A l'autre bout de l'échiquier politique, certains ne disent guère autre chose. Tel Jacques Myard, député-maire UMP de Maisons-Laffitte, évoquant ce 8 avril "un signal fort qui rappelle à ceux qui feignent de l'ignorer que le département comme unité administrative est bien ancré sociologiquement" et doutant fort que "la région puisse être le cadre efficace et optimum de l'organisation administrative territoriale".

Un message sur l'égalité des territoires ?

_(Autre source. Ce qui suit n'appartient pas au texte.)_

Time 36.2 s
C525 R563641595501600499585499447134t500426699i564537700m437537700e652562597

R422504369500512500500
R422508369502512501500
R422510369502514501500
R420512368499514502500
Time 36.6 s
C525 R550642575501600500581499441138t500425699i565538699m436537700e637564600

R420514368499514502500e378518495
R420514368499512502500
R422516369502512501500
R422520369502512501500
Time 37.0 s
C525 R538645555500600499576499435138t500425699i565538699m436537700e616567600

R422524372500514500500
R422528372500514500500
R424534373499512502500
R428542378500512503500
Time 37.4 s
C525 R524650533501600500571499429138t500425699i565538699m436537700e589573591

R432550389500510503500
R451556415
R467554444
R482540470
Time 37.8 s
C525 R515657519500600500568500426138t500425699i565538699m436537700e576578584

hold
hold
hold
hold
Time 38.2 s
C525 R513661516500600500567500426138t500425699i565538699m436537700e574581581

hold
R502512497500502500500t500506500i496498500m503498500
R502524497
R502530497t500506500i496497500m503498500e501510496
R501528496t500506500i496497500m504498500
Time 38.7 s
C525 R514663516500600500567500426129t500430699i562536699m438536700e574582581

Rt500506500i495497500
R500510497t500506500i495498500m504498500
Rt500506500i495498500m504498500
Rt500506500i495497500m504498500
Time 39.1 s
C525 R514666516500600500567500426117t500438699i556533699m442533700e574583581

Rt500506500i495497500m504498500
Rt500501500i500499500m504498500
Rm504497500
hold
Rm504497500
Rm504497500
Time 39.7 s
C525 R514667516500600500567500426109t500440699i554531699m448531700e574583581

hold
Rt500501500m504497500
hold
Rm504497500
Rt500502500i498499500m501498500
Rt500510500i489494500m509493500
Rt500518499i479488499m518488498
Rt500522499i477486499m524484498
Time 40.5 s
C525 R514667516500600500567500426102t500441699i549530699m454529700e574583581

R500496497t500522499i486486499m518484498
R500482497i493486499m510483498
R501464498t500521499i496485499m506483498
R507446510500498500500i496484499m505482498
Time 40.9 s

Du côté des représentants des régions, Martin Malvy a été le premier à s'exprimer. Pour signifier lui aussi que l'issue du référendum confirme ce qu'ont toujours pensé la plupart des élus régionaux… "D'une certaine manière, ils ont répondu aux questions que nous avons posées à propos de la réforme dont le texte sera soumis mercredi au conseil des ministres : le problème, ce n'est pas le découpage administratif, c'est la clarification des compétences et le niveau des responsabilités que l'Etat confie à chaque catégorie de collectivités", résume dans un communiqué le président de la région Midi-Pyrénées.
Europe-Ecologie-Les Verts (EELV), qui avait appelé à voter "oui" en Alsace, parle d'une "lourde déception pour celles et ceux qui, comme les écologistes, jugent nécessaire la simplification du millefeuille territorial et le renforcement, dans cette perspective, de l'échelon régional". Mais explique aussi qu'il faut "entendre" l'issue du référendum comme "une sérieuse alerte sur l'inégalité des territoires telle qu'elle est vécue", sur "le sentiment de domination des 'petits territoires' par les plus grands".

Ce qui était prévu…

La collectivité unique serait née de la fusion du conseil général du Haut-Rhin, de celui du Bas-Rhin et du conseil régional. Le siège officiel de la collectivité unique aurait été à Strasbourg, mais aurait en principe été administrée par une assemblée délibérante siégeant à Strasbourg et par un conseil exécutif à Colmar.
L'édifice institutionnel aurait été complété par des "conférences départementales" consultatives et des "conseils de territoire de vie". Il aurait réuni les budgets actuels des trois collectivités, soit un total de quelque 2,7 milliards d'euros. Dans des domaines tels que les transports ou les équipements scolaires, la fusion aurait permis plus de cohérence, assuraient ses promoteurs.
Les économies générées par les mutualisations n'avaient pas été précisément chiffrées, mais les partisans du projet donnaient l'exemple des dépenses de communication ou celles relatives au parc automobile, qui auraient baissé de 10 à 20%. Outre les compétences actuellement dévolues aux trois entités, la nouvelle collectivité unique aurait pu assurer certaines compétences transférées par l'Etat dans des domaines allant de la coopération transfrontalière à l'éducation en passant par le logement.